Incremental innovation exploits the potential of an established design and often reinforces the dominance of established firms. It mainly originates from within the sub-sector or system, and the informed or connected firms are often aware of the changing trends[2]. While it hardly requires new science, incremental innovation draws on incredible skills, deductive reasoning and experience, and over time can have significant cumulative economic consequences. Most businesspeople hardly recognise incremental improvement as innovation, although when prompted, many are able to identify several incremental improvements to their products, processes and organisational arrangements. Incremental innovations are chosen by the market if they offer savings, or add more value to what already exists. The market chooses an improved idea if it exceeds their existing expectations.
Radical innovations occur when new technologies are introduced into an existing market or technological domain. In the evolutionary technological change process, a radical innovation can start one of the change cycles (start a fluid phase), or it can be a blip in the performance of the technology during the amplification or selection phases.

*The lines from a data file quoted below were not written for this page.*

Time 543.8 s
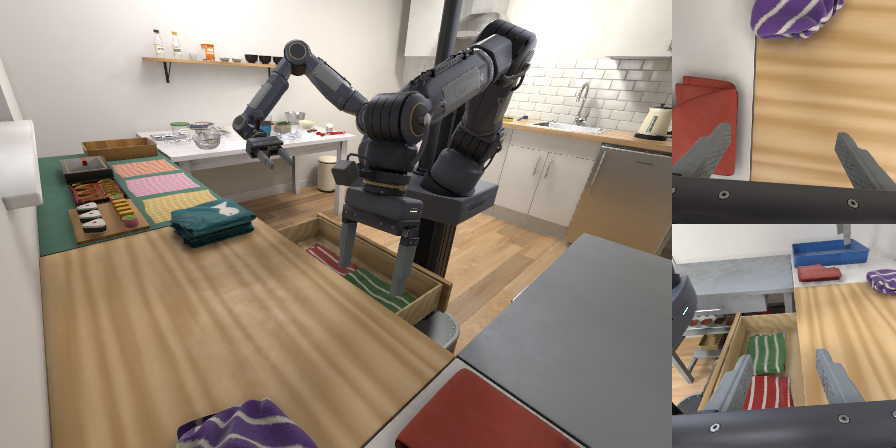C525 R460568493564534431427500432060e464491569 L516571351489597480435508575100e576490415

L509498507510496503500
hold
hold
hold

Christensen (2000) argues that both incremental and radical innovations based on a specific technological paradigm often benefit incumbent firms, and describes them as sustainable innovations (for incumbent firms). Incumbents and markets can recognise the benefits of the radical innovation and quickly adapt to it, or integrate it into their operations.

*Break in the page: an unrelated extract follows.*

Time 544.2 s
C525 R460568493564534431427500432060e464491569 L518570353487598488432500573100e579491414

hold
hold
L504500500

Disruptive innovation is different in that it often favours the new entrants (called the attackers by Christensen), who often combine different product, process and marketing innovation with a different business model. This part of the business model is really important. Disruptive innovations are hardly about the product/service or the process, it is really about a different business model. These business model innovation often originate in niche markets where an innovator works very closely with niche market players to refine an idea in an iterative process before it is taken up by other markets. Incumbents have a really hard time to defend against this because they can copy some of the products, service or process features, but they often cannot copy the culture of the attacker.

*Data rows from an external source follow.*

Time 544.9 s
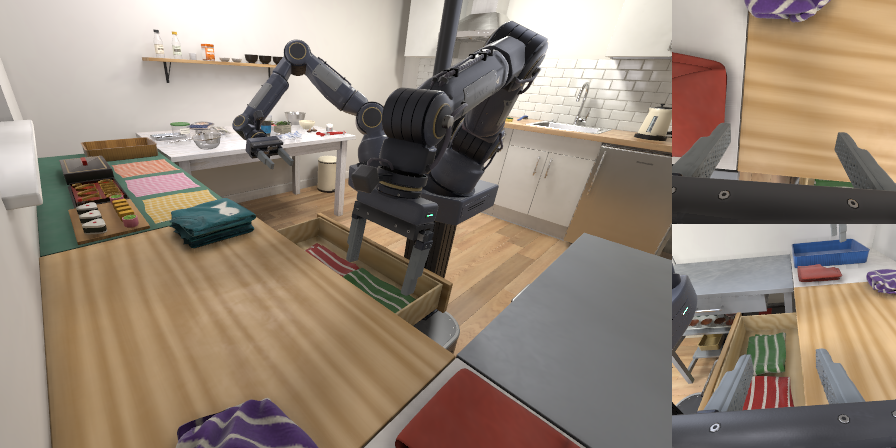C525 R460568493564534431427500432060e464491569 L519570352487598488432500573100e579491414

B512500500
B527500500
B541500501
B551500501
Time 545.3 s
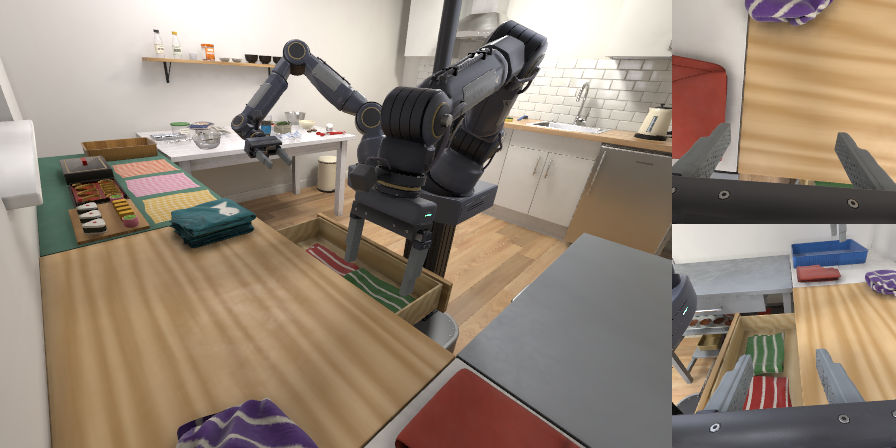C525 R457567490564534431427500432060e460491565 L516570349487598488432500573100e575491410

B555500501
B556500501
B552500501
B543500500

Christensen et al. (2015) explains that disruptors often challenge incumbent firms with new business models, and attack incumbents by targeting marginal or even low-end markets[3]. Firms with resources and adaptive management systems are often able to exit these markets or to shift into new (often higher-value) market segments. While incumbents may be able to adapt their products and processes, it is often a matter of time before newer business models of the attackers outperform their traditional arrangements.
There are examples of famous and powerful firms going under or losing market dominance because they were disrupted by a new technological paradigm introduced by actors from another sector. Recent research comparing the US Fortune 500 companies in 1955 and 2017 shows that only 60 firms were in both lists (Perry, 2017). It is already hard enough for firms to stay abreast of technological changes and innovations within their sector and in related industries, therefore many established firms are often blindsided by technologies developed in other sectors that may in future disrupt them[4].
Some remarks about these ideas:
For most companies, radical and incremental innovations occur on a frequent basis. It may require rethinking a product, making changes to a process, finding new material suppliers or changing prices. While a competitor launching a new product, or announcing a change in pricing may disrupt your plans or cause a lot of stress, this is not what is meant with disruption. Disruption means that you cannot proceed in the same way. The markets you have served in the past now have new criterial which they use to select between alternatives and you have a weaker offer.
Disruptive innovations are disruptive because they require a rethink or demand a change of the core business model. Clients don’t want a price cut or an added feature. Some countries (like Singapore) promote disruptive technologies into their economies because it leads to increased innovation and much higher awareness by incumbents of global technological changes. Other countries try to defend against disruptive technologies, but in a way, they may only be postponing the inevitable. What is clear to me is that companies cannot afford to only look for technological solutions within their industry or sector, but that they have to scan much broader. For an incumbent company to respond to a big disruption may require more business model innovation. For instance, our South African manufacturers have lost many competitive battles with manufacturers from Asia. Yet, very few manufacturers innovated in the business models by opening their own factories in Asia to learn from those markets.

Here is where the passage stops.